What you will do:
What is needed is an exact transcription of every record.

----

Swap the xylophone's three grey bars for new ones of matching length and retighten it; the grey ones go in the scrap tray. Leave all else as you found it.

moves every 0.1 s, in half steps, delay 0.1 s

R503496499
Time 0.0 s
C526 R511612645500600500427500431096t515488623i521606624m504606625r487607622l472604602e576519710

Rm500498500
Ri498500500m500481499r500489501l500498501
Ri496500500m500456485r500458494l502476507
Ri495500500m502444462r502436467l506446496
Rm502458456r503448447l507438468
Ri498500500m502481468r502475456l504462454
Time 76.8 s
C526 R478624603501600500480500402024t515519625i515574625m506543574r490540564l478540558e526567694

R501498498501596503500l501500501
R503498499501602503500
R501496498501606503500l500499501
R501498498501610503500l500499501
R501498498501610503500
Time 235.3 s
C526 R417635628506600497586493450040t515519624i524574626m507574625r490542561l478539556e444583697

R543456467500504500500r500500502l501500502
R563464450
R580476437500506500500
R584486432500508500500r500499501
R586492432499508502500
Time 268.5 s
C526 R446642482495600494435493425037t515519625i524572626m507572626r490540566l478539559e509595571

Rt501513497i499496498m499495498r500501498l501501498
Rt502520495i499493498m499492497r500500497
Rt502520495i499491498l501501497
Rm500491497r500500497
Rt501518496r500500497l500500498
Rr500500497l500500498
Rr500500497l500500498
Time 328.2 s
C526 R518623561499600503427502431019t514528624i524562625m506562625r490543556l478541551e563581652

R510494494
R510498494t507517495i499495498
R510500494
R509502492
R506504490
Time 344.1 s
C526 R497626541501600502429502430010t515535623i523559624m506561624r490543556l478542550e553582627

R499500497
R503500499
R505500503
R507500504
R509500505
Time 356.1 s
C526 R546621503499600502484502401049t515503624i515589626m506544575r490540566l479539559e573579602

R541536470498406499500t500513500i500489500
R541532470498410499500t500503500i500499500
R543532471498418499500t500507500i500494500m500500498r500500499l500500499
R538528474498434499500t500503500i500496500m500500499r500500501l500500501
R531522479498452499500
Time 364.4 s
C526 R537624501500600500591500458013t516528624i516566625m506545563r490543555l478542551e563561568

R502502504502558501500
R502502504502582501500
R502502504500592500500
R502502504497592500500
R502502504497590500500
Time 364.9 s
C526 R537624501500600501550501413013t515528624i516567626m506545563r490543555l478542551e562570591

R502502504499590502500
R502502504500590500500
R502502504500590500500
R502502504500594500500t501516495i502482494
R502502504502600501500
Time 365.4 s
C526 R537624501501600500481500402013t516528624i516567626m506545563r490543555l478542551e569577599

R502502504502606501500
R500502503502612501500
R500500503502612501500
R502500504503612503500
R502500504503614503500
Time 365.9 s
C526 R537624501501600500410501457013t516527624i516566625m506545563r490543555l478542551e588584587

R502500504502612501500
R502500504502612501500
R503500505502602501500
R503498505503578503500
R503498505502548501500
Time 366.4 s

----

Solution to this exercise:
Swap the xylophone's three grey bars for new ones of matching length and retighten it; the grey ones go in the scrap tray. Leave all else as you found it.

moves every 0.1 s, in half steps, delay 0.1 s

R503496499
Time 0.0 s
C526 R511612645500600500427500431096t515488623i521606624m504606625r487607622l472604602e576519710

Rm500498500
Ri498500500m500481499r500489501l500498501
Ri496500500m500456485r500458494l502476507
Ri495500500m502444462r502436467l506446496
Rm502458456r503448447l507438468
Ri498500500m502481468r502475456l504462454
Time 76.8 s
C526 R478624603501600500480500402024t515519625i515574625m506543574r490540564l478540558e526567694

R501498498501596503500l501500501
R503498499501602503500
R501496498501606503500l500499501
R501498498501610503500l500499501
R501498498501610503500
Time 235.3 s
C526 R417635628506600497586493450040t515519624i524574626m507574625r490542561l478539556e444583697

R543456467500504500500r500500502l501500502
R563464450
R580476437500506500500
R584486432500508500500r500499501
R586492432499508502500
Time 268.5 s
C526 R446642482495600494435493425037t515519625i524572626m507572626r490540566l478539559e509595571

Rt501513497i499496498m499495498r500501498l501501498
Rt502520495i499493498m499492497r500500497
Rt502520495i499491498l501501497
Rm500491497r500500497
Rt501518496r500500497l500500498
Rr500500497l500500498
Rr500500497l500500498
Time 328.2 s
C526 R518623561499600503427502431019t514528624i524562625m506562625r490543556l478541551e563581652

R510494494
R510498494t507517495i499495498
R510500494
R509502492
R506504490
Time 344.1 s
C526 R497626541501600502429502430010t515535623i523559624m506561624r490543556l478542550e553582627

R499500497
R503500499
R505500503
R507500504
R509500505
Time 356.1 s
C526 R546621503499600502484502401049t515503624i515589626m506544575r490540566l479539559e573579602

R541536470498406499500t500513500i500489500
R541532470498410499500t500503500i500499500
R543532471498418499500t500507500i500494500m500500498r500500499l500500499
R538528474498434499500t500503500i500496500m500500499r500500501l500500501
R531522479498452499500
Time 364.4 s
C526 R537624501500600500591500458013t516528624i516566625m506545563r490543555l478542551e563561568

R502502504502558501500
R502502504502582501500
R502502504500592500500
R502502504497592500500
R502502504497590500500
Time 364.9 s
C526 R537624501500600501550501413013t515528624i516567626m506545563r490543555l478542551e562570591

R502502504499590502500
R502502504500590500500
R502502504500590500500
R502502504500594500500t501516495i502482494
R502502504502600501500
Time 365.4 s
C526 R537624501501600500481500402013t516528624i516567626m506545563r490543555l478542551e569577599

R502502504502606501500
R500502503502612501500
R500500503502612501500
R502500504503612503500
R502500504503614503500
Time 365.9 s
C526 R537624501501600500410501457013t516527624i516566625m506545563r490543555l478542551e588584587

R502500504502612501500
R502500504502612501500
R503500505502602501500
R503498505503578503500
R503498505502548501500
Time 366.4 s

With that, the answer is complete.